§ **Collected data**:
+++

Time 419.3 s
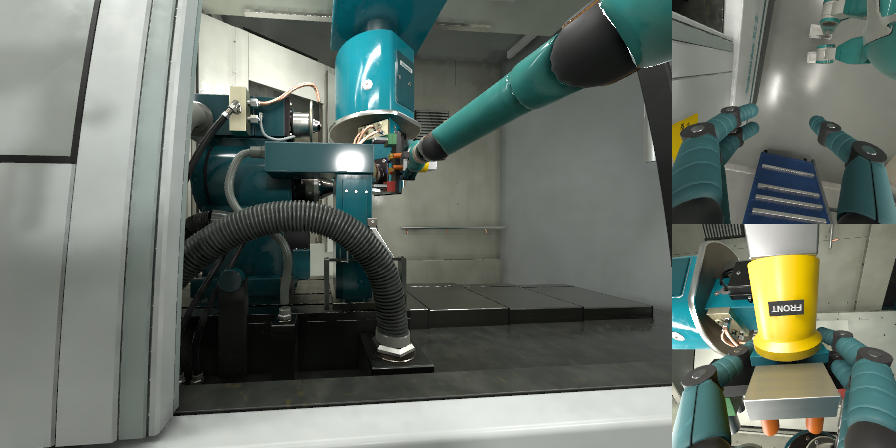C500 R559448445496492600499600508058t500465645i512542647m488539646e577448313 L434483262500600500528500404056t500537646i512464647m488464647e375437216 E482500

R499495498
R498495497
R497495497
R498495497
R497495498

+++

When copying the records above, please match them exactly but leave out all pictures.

Time 419.3 s
C500 R559448445496492600499600508058t500465645i512542647m488539646e577448313 L434483262500600500528500404056t500537646i512464647m488464647e375437216 E482500

R499495498
R498495497
R497495497
R498495497
R497495498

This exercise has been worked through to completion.